Interest from advertising agencies, corporate sponsors and potential parents has been “phenomenal,” spokeswoman Melissa Carter said.

“The world is jumping on the bandwagon of the millennium baby,” she said.

Indeed, Britain’s National Fertility Assn. expects a 25% increase in births on New Year’s Day.

The New Zealand radio station is bringing in champagne and Casanova’s favored aphrodisiac, oysters, to aid and abet the 100 couples it is putting up at the hotel. During “breaks,” the couples will fill listeners in on their progress, while fertility experts opine on the most effective ways to produce offspring.

“People will be doing it on that date anyway,” said on-air host Nicki Sunderland. “We’re just bringing them all together.”

Nigel and Briar Dunn will be one of the couples, in part because Nigel is crazy about anything 2000. “We figured: Why not go for the gold?” Briar said.

Another guest of the radio station is Narelle Davis. “I always wanted a baby born in 2000, but the first baby of the millennium will be historic,” she said. “I just thought: We’ve got to do this.”

Ditto for Duane and Susan Dimock, who will stop at nothing to produce Baby 2000--provided someone will come up with a pile of money that allows them to do it.

The San Diego couple plans to conceive on April Fools’ Day, fly to the South Pacific island republic of Kiribati along the international date line--which means it’s the first inhabited place in the world to see in the new year--and have a caesarean section at 12:00:01 a.m.
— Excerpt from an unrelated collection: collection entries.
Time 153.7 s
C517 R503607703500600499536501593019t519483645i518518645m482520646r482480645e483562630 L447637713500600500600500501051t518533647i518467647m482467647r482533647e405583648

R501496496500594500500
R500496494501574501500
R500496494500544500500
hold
New Year’s Day. (A note to people with old atlases or globes: The date line was moved in 1997 to follow the eastern boundary of Kiribati.)
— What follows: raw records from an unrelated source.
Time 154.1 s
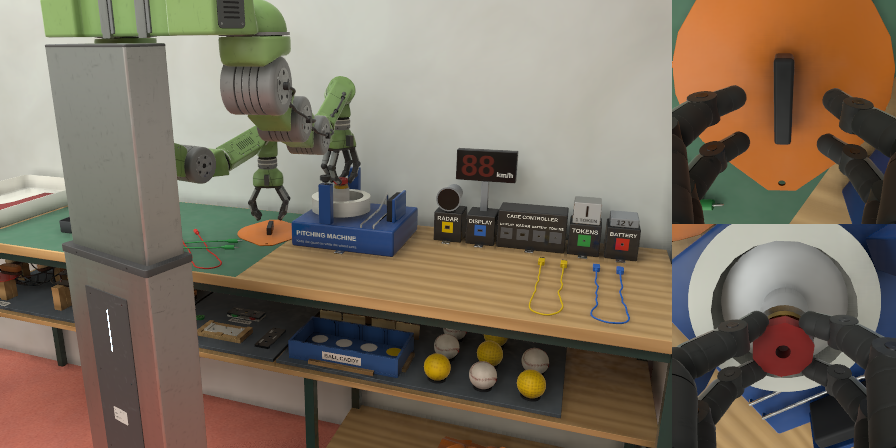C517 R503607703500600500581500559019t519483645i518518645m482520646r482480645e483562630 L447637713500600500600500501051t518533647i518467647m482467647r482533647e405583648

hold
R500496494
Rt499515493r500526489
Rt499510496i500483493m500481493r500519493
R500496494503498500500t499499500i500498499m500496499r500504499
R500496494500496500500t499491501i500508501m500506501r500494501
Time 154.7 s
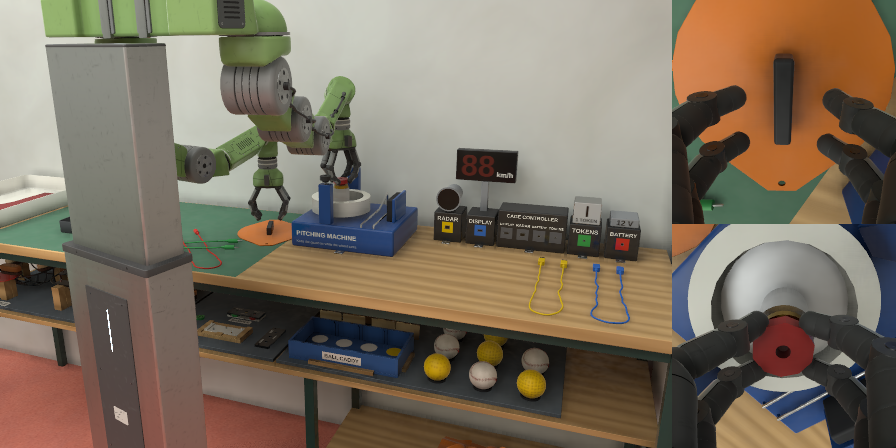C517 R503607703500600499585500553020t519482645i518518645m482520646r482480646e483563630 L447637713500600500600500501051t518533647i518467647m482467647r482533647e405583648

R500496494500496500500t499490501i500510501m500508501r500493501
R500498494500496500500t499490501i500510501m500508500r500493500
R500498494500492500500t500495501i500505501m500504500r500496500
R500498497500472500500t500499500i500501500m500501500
The Dimocks even have names for their baby picked out: Millie, short for millennium, if it’s a girl, and Otto, as in aught (zero), for a boy.
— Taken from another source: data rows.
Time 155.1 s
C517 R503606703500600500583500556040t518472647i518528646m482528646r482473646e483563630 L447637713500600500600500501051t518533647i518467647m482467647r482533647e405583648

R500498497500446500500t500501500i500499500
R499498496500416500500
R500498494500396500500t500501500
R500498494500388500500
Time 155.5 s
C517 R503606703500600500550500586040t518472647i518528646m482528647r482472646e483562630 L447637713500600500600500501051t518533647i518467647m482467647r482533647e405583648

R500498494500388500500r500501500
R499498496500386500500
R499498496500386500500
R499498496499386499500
“There’s going to be somebody who is going to do it,” Duane Dimock said. “Why not us?”

Captain Cook’s Hotel, the only accommodations on Kiribati’s Christmas Island, already has sold out its 36 rooms for New Year’s but plans to build more rooms and put guests up in tents if necessary.

“We would very much like to have the first baby of the millennium delivered at the hotel,” general manager Peter Edwards said. “Arrangements could be made, as long as we’ve got the room.”

But the Dimocks also would have to find a doctor willing to perform obstetrical surgery on the island, which has no hospital.

If they stay at home, they could compete for the $2 million in cash and prizes being lined up by Sam Paglia for the parents of the first baby born in North America next year.

Paglia, the Canadian owner of a graphics arts company, obtained the U.S. trademark for the term “Official Millennium Baby” more than a year ago, and now is approaching companies to underwrite prizes such as a minivan, an unlimited supply of diapers and a full college scholarship.

“We’re probably going to cause a baby boom,” Paglia said.

With multiple time zones in North America, he is still struggling to figure out how his competition will pick the winner.

Not to be outdone, several companies are lining up for other “official” trademark names--Millennium Born, Baby Millennium, Millennium D.O.B. 2000--to crank out everything from infant togs to plush toys to soap-on-a-rope.

Irish companies are lining up to shower that country’s firstborn with prizes. Doctors there, not surprisingly, advise St. Patrick’s Day conceptions.

“There’s no doubt that the country’s first baby of the millennium will win enormous celebrity status and probably won’t have to work a day in his or her life, except for celebrity appearances,” said Jim Finnegan, an Irish publicist.

Some prospective parents have been taking the opposite route, trying to time their babies’ births so they can’t possibly occur around New Year’s. Internet bulletin boards devoted to fertility issues have been buzzing with postings from would-be moms expressing fear of a massive Y2K power failure while they are on the delivery table.

Their timing issues are much easier to handle than those of couples aiming for the millennial prize. After all, only a single second separates the last baby of 1999 from the first of 2000.

“You’ll either get a tax break or end up on the ‘Today’ show,” said “Generations” author William Strauss, who writes about pivotal points in history.